The biggest difference with this is, because you can comment on this, you'll start to see how much people don't like advertising. It won't necessarily be about your product. It will be that they don't like that Facebook is offering advertising. Facebook has to make money. They're a publicly traded company, and they're going to try to figure out different ways they can make money. But you need to know that this might impact your ads.
If you run a TV commercial and someone doesn't like it, there's not a lot they can do about it. If you send an email and someone doesn't like it, they can unsubscribe. If you run an ad and it shows up in someone's feed and they don't like it, they can write a comment about it. If you're doing a lot of advertising, you might start to see a lot of negative comments.
What's really fun about these is you'll also get a lot of likes. You'll get a lot of shares, and if the content is engaging and people care about the content, if you're advertising to SMBs or people in marketing and you're giving them content that tells them how to help their business and really gives them useful information, you'll get a lot of likes, and you'll get a lot of shares and people will be really happy with it. But you can't make everyone happy, and some people will just start to leave negative comments.
As a company, before you really launch this type of campaign, you need to think about what you're going to do about those negative comments. Are you going to engage with them? Are you going to respond? What's your threshold? What are you comfortable with? If people start having a lot of negative comments about your ad, do you pull the ad? Do you try to talk to all of these people? Do you say, "You know what? I don't care about negative comments?" What's your threshold?

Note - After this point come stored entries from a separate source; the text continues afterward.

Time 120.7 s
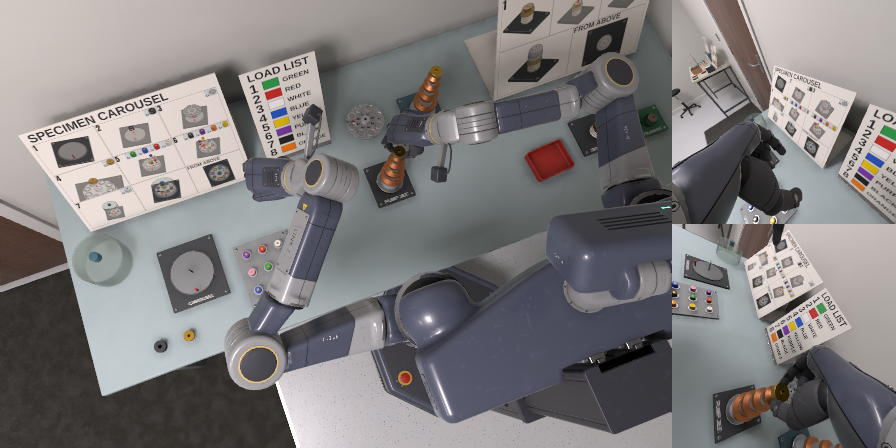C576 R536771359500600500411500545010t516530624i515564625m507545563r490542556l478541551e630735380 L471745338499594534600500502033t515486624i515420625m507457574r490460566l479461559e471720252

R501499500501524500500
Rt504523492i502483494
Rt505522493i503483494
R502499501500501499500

So figure out your engagement strategy and how you're going to monitor that before you launch the campaign. Otherwise, you'll launch all of this, you'll run this sponsored story, you'll make tons and tons of money, hopefully, from all of the advertising that you're doing. You'll sell shoes, you'll sell Moz licenses, you'll be really successful, but then you'll see all these negative comments and then suddenly maybe you won't be as successful and maybe this is a bigger deal for your business of having all those negative comments than the potential upside.
So think about that first and know what you're willing to deal with, what you're comfortable with, and then what your engagement and response strategy is before you launch. If you do that and you start off with goals, you go after those targets, you optimize, because maybe some of these targets don't work. Maybe people who like the Internet don't like SEOmoz. It's weird. You think they would, but what if they don't? You have to know which lines you're willing to get rid of, which comes from the optimization piece. If someone's not happy, if you've got a great community team that's really engaging, you can start turning some of those negative comments into real sales opportunities.
So that's my how to get started with Facebook advertising. A few quick steps to go, but for anyone who's looking to try it, you can sign up for marketplace ads with a credit card, give it a shot – a lot of times they offer a little bit of free Facebook money – and see what happens and see what works for your business.
Thank you, everybody. I am Lauren Vacarello. Take care."